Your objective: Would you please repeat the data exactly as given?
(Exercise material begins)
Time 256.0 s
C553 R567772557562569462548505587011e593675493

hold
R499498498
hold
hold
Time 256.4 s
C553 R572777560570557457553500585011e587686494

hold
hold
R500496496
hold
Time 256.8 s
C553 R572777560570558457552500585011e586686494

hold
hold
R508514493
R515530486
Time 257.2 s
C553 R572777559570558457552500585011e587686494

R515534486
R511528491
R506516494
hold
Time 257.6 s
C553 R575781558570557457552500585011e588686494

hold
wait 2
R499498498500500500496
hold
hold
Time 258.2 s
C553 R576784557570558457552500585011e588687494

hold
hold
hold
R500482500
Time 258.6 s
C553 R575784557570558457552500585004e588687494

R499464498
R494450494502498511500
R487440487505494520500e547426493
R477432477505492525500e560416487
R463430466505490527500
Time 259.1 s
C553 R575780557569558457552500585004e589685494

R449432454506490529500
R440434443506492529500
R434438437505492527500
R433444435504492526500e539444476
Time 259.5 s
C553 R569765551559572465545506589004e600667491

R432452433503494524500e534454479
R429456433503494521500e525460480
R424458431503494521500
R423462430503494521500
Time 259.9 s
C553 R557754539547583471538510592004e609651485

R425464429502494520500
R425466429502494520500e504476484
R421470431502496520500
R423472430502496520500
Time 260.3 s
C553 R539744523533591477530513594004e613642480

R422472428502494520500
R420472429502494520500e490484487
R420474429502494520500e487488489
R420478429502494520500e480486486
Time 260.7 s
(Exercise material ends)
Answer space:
Time 256.0 s
C553 R567772557562569462548505587011e593675493

hold
R499498498
hold
hold
Time 256.4 s
C553 R572777560570557457553500585011e587686494

hold
hold
R500496496
hold
Time 256.8 s
C553 R572777560570558457552500585011e586686494

hold
hold
R508514493
R515530486
Time 257.2 s
C553 R572777559570558457552500585011e587686494

R515534486
R511528491
R506516494
hold
Time 257.6 s
C553 R575781558570557457552500585011e588686494

hold
wait 2
R499498498500500500496
hold
hold
Time 258.2 s
C553 R576784557570558457552500585011e588687494

hold
hold
hold
R500482500
Time 258.6 s
C553 R575784557570558457552500585004e588687494

R499464498
R494450494502498511500
R487440487505494520500e547426493
R477432477505492525500e560416487
R463430466505490527500
Time 259.1 s
C553 R575780557569558457552500585004e589685494

R449432454506490529500
R440434443506492529500
R434438437505492527500
R433444435504492526500e539444476
Time 259.5 s
C553 R569765551559572465545506589004e600667491

R432452433503494524500e534454479
R429456433503494521500e525460480
R424458431503494521500
R423462430503494521500
Time 259.9 s
C553 R557754539547583471538510592004e609651485

R425464429502494520500
R425466429502494520500e504476484
R421470431502496520500
R423472430502496520500
Time 260.3 s
C553 R539744523533591477530513594004e613642480

R422472428502494520500
R420472429502494520500e490484487
R420474429502494520500e487488489
R420478429502494520500e480486486
Time 260.7 s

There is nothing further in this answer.